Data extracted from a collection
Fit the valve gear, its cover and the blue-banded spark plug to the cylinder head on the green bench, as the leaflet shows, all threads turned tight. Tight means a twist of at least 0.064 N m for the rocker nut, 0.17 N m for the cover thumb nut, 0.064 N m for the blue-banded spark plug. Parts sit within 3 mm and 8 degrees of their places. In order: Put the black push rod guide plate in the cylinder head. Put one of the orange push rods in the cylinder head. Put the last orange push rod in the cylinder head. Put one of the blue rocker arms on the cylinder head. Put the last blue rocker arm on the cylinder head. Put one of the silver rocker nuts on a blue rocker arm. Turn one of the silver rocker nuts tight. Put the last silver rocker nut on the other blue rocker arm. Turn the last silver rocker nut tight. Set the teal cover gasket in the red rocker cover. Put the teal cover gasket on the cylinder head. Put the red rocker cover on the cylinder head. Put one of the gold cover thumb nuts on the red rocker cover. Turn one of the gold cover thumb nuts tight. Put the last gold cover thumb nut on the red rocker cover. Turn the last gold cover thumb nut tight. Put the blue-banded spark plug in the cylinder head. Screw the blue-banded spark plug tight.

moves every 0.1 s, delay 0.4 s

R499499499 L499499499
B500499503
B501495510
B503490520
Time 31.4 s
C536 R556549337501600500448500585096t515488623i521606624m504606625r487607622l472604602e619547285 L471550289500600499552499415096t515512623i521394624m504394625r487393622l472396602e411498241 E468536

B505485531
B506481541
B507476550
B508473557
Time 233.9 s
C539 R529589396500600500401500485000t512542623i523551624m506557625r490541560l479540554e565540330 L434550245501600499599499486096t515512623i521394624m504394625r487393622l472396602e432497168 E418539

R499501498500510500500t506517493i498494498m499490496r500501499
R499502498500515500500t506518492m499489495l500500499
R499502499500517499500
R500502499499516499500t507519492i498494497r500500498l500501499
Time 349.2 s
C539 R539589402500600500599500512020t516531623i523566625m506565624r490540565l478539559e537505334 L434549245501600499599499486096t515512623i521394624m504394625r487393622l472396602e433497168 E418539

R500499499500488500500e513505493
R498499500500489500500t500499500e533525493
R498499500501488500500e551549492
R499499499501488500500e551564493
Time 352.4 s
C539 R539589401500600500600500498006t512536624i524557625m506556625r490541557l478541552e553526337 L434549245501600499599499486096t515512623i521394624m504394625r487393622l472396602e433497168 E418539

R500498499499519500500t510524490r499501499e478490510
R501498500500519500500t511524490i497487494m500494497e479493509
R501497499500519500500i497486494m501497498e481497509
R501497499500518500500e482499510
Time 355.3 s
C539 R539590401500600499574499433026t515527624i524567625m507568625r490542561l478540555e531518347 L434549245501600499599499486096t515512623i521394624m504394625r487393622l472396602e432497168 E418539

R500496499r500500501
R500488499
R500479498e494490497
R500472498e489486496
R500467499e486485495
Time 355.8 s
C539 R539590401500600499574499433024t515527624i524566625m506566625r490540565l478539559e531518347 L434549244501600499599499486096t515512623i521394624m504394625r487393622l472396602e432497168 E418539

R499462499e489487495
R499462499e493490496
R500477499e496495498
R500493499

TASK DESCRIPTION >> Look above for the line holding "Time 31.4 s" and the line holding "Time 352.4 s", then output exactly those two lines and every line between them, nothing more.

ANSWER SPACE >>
Time 31.4 s
C536 R556549337501600500448500585096t515488623i521606624m504606625r487607622l472604602e619547285 L471550289500600499552499415096t515512623i521394624m504394625r487393622l472396602e411498241 E468536

B505485531
B506481541
B507476550
B508473557
Time 233.9 s
C539 R529589396500600500401500485000t512542623i523551624m506557625r490541560l479540554e565540330 L434550245501600499599499486096t515512623i521394624m504394625r487393622l472396602e432497168 E418539

R499501498500510500500t506517493i498494498m499490496r500501499
R499502498500515500500t506518492m499489495l500500499
R499502499500517499500
R500502499499516499500t507519492i498494497r500500498l500501499
Time 349.2 s
C539 R539589402500600500599500512020t516531623i523566625m506565624r490540565l478539559e537505334 L434549245501600499599499486096t515512623i521394624m504394625r487393622l472396602e433497168 E418539

R500499499500488500500e513505493
R498499500500489500500t500499500e533525493
R498499500501488500500e551549492
R499499499501488500500e551564493
Time 352.4 s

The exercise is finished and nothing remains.